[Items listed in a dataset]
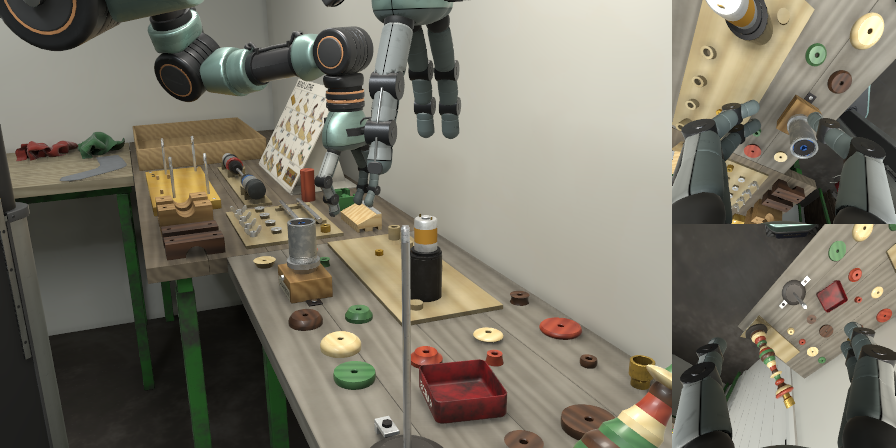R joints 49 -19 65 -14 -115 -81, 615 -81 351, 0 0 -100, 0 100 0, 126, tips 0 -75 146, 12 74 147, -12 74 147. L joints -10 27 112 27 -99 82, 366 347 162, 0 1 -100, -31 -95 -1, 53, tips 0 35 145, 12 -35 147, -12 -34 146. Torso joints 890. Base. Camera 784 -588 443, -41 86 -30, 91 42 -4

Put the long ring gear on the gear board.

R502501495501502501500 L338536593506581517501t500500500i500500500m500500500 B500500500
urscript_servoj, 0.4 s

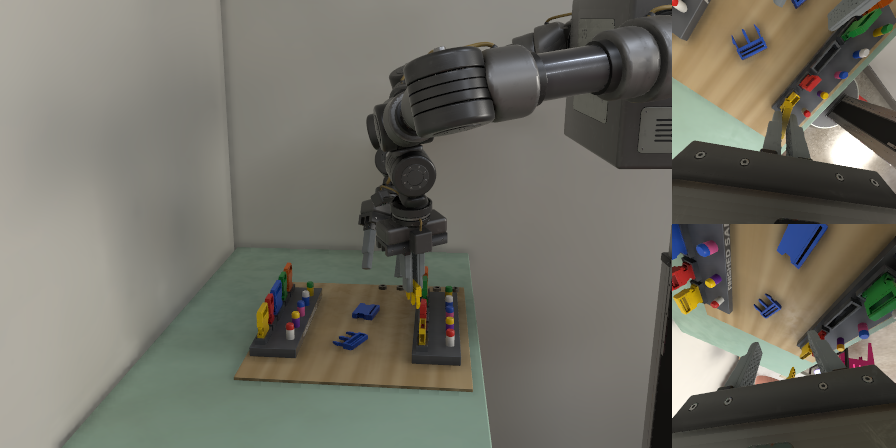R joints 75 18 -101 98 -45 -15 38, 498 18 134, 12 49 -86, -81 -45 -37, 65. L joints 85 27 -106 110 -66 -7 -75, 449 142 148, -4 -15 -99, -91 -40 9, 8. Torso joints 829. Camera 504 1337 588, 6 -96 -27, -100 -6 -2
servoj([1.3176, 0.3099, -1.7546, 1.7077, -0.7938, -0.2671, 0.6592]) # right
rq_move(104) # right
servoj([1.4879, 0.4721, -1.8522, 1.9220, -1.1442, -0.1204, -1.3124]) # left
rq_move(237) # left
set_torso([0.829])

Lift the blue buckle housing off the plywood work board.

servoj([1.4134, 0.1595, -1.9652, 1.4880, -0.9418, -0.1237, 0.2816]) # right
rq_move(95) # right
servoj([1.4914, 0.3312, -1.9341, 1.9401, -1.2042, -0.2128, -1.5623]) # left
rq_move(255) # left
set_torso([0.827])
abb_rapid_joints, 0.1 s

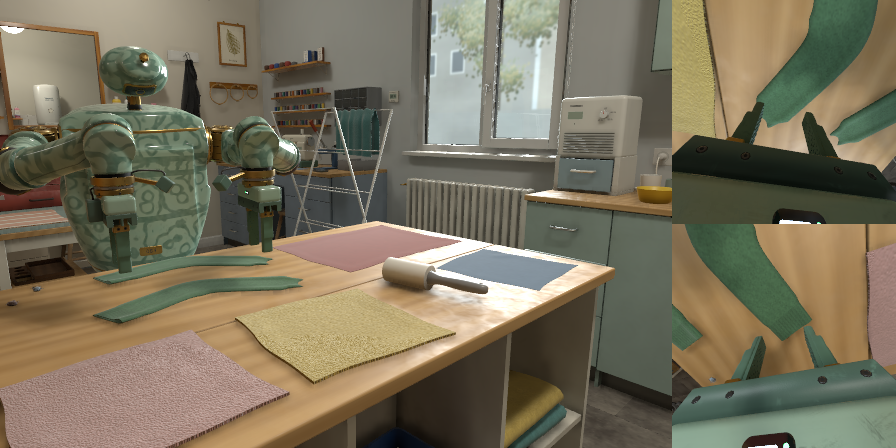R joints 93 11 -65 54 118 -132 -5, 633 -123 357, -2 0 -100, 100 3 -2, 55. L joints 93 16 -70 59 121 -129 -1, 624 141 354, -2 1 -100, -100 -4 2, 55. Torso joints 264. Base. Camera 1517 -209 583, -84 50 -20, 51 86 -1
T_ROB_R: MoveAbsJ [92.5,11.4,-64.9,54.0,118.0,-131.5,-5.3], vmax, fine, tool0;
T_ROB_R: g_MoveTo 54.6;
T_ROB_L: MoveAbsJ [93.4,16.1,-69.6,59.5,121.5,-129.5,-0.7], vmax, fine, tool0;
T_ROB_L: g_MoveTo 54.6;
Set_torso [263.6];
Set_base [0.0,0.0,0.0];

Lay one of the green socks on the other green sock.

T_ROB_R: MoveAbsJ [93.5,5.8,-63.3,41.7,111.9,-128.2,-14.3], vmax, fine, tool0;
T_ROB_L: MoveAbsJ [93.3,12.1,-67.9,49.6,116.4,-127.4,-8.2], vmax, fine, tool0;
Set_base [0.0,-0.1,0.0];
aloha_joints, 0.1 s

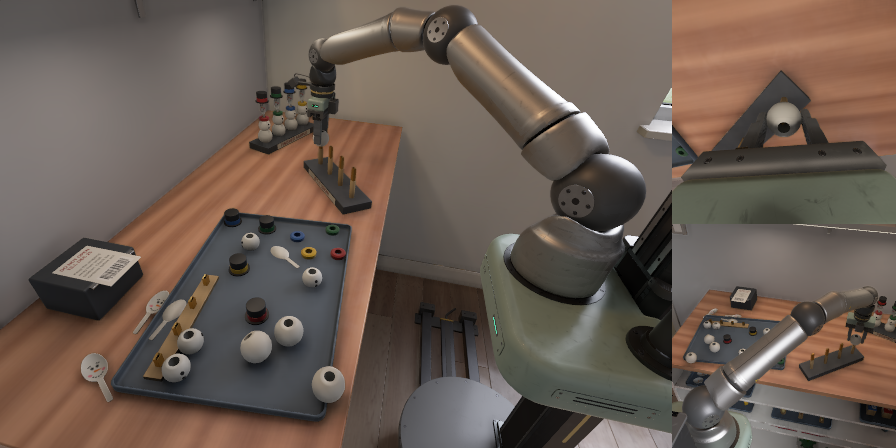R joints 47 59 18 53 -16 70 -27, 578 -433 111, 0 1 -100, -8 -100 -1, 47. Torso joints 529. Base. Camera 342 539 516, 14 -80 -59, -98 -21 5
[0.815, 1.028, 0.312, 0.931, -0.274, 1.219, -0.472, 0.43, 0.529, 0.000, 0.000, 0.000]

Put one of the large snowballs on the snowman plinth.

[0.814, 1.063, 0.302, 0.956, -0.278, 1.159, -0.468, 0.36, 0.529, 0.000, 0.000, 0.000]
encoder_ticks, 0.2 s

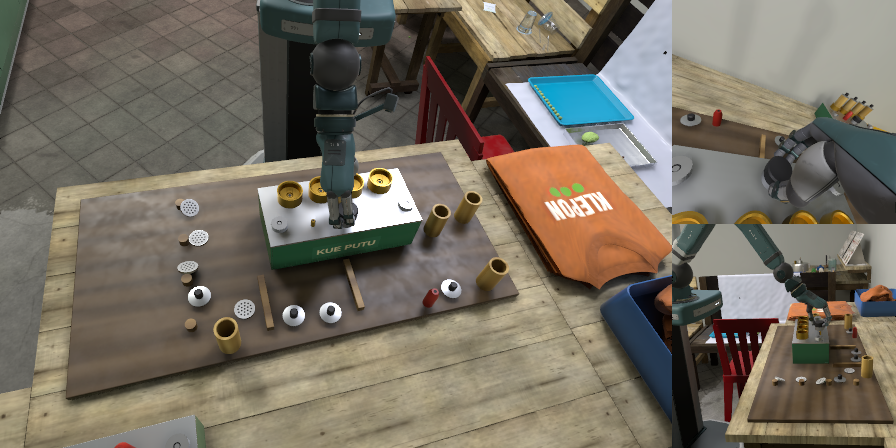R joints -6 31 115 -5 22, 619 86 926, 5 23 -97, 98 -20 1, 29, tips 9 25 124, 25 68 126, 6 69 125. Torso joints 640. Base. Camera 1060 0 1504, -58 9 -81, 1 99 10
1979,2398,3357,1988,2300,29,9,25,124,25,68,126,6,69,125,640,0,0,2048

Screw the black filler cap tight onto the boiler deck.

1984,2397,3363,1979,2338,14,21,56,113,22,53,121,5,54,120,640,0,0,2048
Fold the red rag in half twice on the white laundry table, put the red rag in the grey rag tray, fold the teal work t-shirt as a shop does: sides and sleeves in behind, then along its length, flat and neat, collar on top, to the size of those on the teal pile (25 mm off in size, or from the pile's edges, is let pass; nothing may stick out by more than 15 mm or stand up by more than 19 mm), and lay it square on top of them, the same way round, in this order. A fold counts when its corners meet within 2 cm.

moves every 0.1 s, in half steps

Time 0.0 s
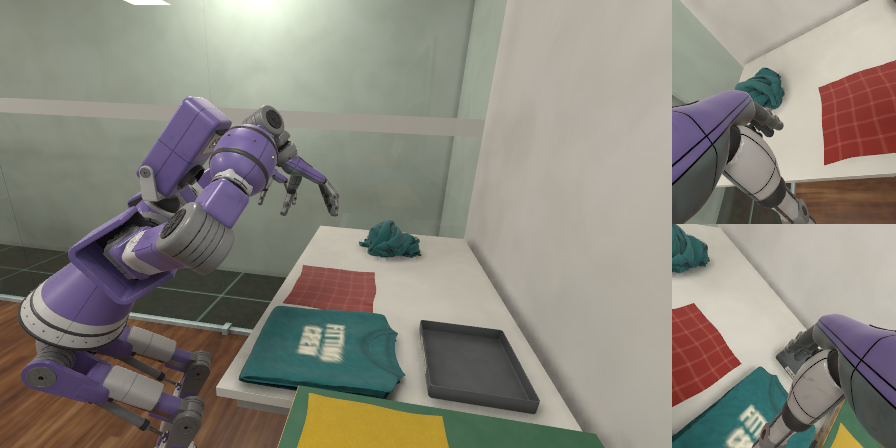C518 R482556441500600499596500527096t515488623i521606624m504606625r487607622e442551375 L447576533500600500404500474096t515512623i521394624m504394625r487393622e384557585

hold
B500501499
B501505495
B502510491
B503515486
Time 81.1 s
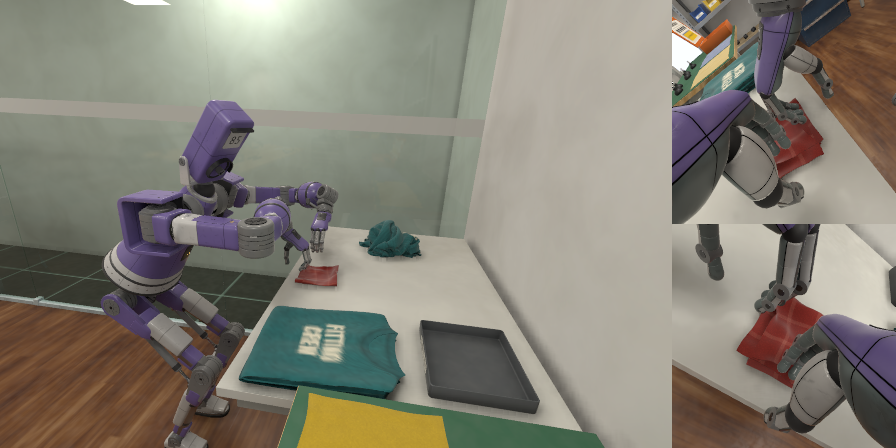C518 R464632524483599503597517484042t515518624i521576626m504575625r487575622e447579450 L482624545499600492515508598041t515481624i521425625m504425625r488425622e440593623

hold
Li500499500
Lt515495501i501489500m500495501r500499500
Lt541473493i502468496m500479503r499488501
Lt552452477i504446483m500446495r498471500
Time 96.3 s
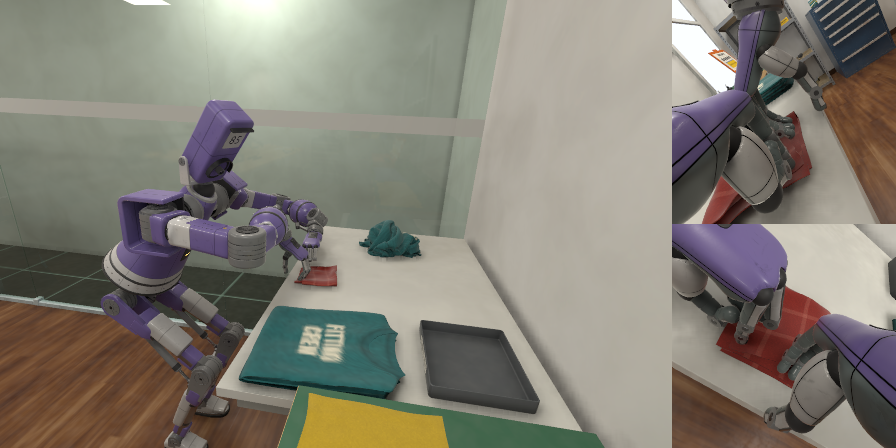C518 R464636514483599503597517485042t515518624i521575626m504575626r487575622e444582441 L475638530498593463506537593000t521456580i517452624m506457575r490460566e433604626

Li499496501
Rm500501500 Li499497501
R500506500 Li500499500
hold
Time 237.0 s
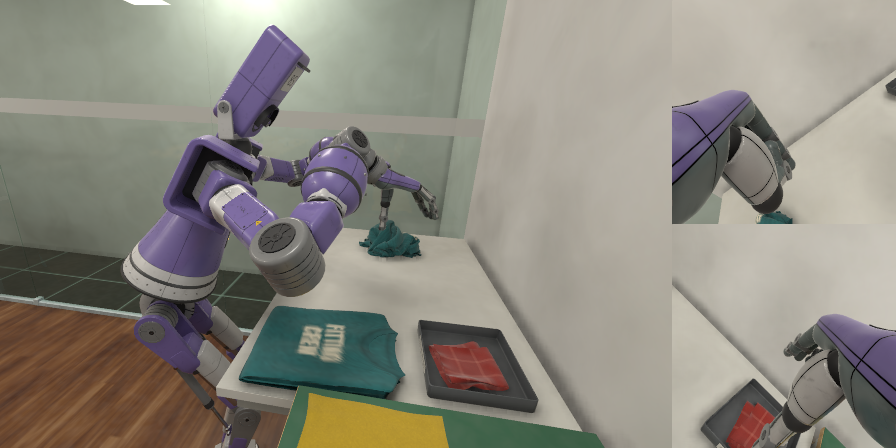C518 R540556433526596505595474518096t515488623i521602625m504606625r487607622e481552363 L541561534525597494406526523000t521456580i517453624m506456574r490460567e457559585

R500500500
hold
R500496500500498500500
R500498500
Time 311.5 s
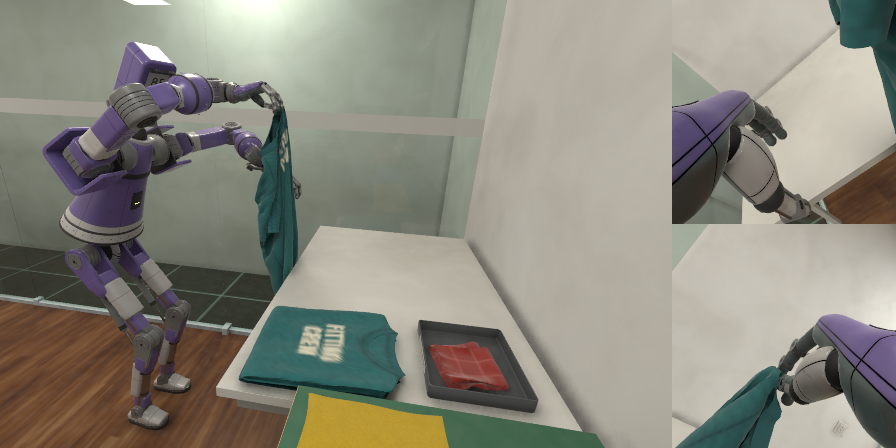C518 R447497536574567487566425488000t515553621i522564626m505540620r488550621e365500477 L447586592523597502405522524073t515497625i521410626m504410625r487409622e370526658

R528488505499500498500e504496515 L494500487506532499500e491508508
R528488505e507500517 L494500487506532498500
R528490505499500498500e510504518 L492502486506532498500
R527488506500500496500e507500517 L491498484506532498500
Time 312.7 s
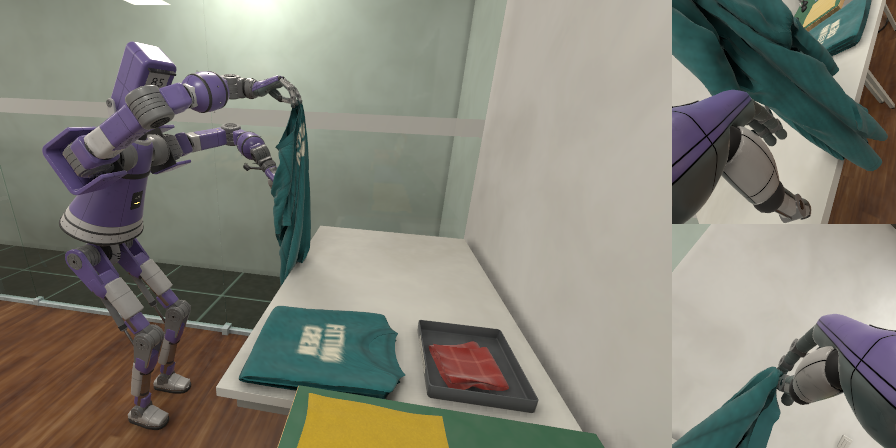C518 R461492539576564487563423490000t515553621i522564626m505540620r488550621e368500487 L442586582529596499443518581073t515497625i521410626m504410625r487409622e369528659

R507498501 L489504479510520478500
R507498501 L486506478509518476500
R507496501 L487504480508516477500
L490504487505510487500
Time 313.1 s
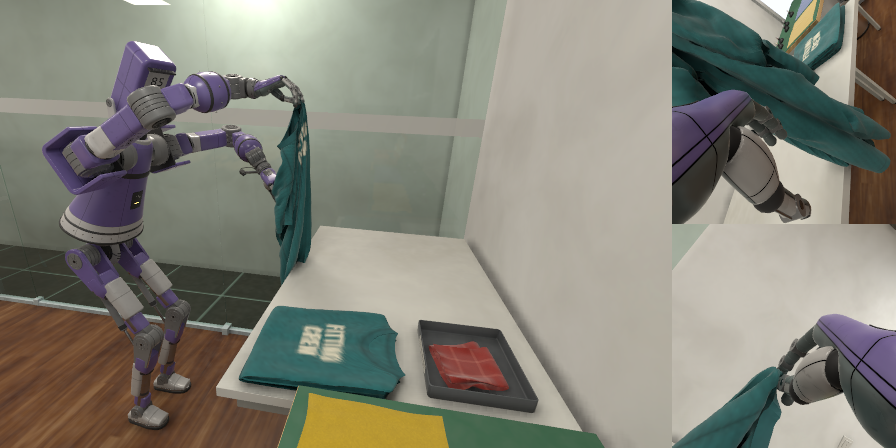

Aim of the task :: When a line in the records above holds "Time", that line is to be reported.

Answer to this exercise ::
Time 0.0 s
Time 81.1 s
Time 96.3 s
Time 237.0 s
Time 311.5 s
Time 312.7 s
Time 313.1 s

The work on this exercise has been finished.